Thankful for a change..
it’s been sort of a while since I have had any truly nice thoughts about my mom. Her being a drunk has made things hard for me to handle. Not because she pukes or gets crazy, but because it not only causes massive flare up in my dads bi polar anger, but she gets all emotional and extra sensitive and can’t handle the normal daily things that a 46 year old woman should be able to. She will get mouthy and talk back to my dad, which pisses him off and makes him get violent with her. He’s been an abuser and woman beater for years, and she used to know how to keep him calm (since divorce seems to be out of the question.)
But when she drinks she talks back to him and yells at him and instigates. It’s like she WANTS to get her hand broken or something. I don’t know why she doesn’t just cut it out. I remember one night we went to Hilander to grab a few groceries, and before I dropped her off at home (RIGHT IN MY CAR) she pulled out a bottle of vodka and started taking shots while I was driving her. I was like, uhm..hello OPEN BOTTLE IN THE CAR! She didn’t care and she just made the excuse dad wouldn’t let her have it once she got home so she had to sneak it now. This is just one of the things that bothers me. You could make ME lose my license but who cares as long as you have had your liqour buzz.

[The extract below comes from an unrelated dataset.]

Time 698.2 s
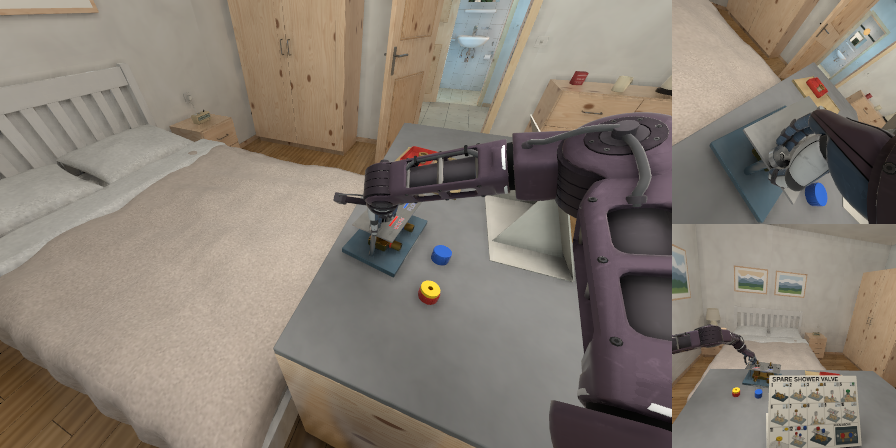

I know that a lot went into this development, and it’s been years and years thats put her into this state, and I’m so mad at myself for never noticing. Being too busy with my own life to see that she had a problem, or to even understand that those emotional nights weren’t just because she was on the rag or something. I don’t know I guess I just feel like I failed as a daughter. Maybe we really do only see what we want to see in people.

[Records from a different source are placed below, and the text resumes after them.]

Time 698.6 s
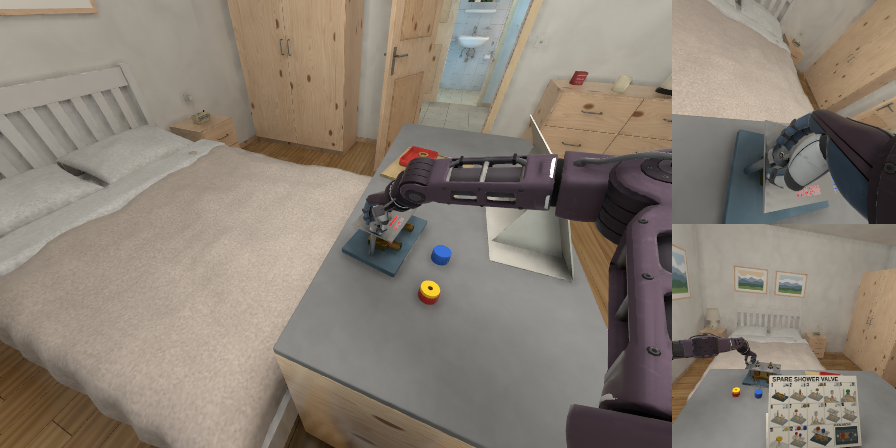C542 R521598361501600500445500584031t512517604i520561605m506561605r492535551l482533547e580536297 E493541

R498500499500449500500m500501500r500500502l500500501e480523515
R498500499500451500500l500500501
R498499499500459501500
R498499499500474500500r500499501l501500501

I remember always thinking how much of a bad guy my dad is. But then I have done a lot of growing and while I know that his actions are totally wrong when it comes to physically acting out on someone when you are upset..and trust me, he’s hurt me plenty of times…but I know now why he did get so pushed. Sometimes my mom can literally make a person SO crazy they feel like hitting something. She doesn’t stop, and she’s repetetive, and she just makes you insane. I haven’t met anyone who can truly stand her at all times, and when she gets like she does, she makes people so uncomfortable they always find excuses to leave the situation/room.

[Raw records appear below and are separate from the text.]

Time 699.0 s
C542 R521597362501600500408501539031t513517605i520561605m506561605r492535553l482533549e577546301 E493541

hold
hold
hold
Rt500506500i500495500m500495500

My dad has two sides I have come to find. A very calm collected and respectable side, and his crazy I’m a bi polar asshole control freak side.
I like the first of the two, a lot. He actually has a great sense of humor, and he’s a lot of fun to be around when he just lets loose and can be comfortable with you. But it doesn’t take much to set him off so I do have to be careful what I say.
This is turning out really long. Oh well, it’s nice to talk about it.
I’ll have to write about my dad being known as the MAD CRAPPER in high school, but this just isn’t the right entry for that. Maybe next time. ha.
I’m thankful though, for my moms sober moments this week where she is helping me out A LOT by letting me do her ironing, laundry and other misc housework for about 100 bucks a week. It doesnt sound like much but right now I’m out of a job and need money so badly it hurts. I am expecting to go into labor any time now and Joe isn’t really working too steady through the temp service so the bills are severely behind. Hopefully we can get all caught up soon, but having my moms support really makes me remember what a good person she is on the inside, annoying or not. Some things you just have to put up with because you love someone, and also realize that they really are a product of their environment, and she’s been through hell and back…more times than anyone can imagine.
I am sorry but I will have to read this tomarrow.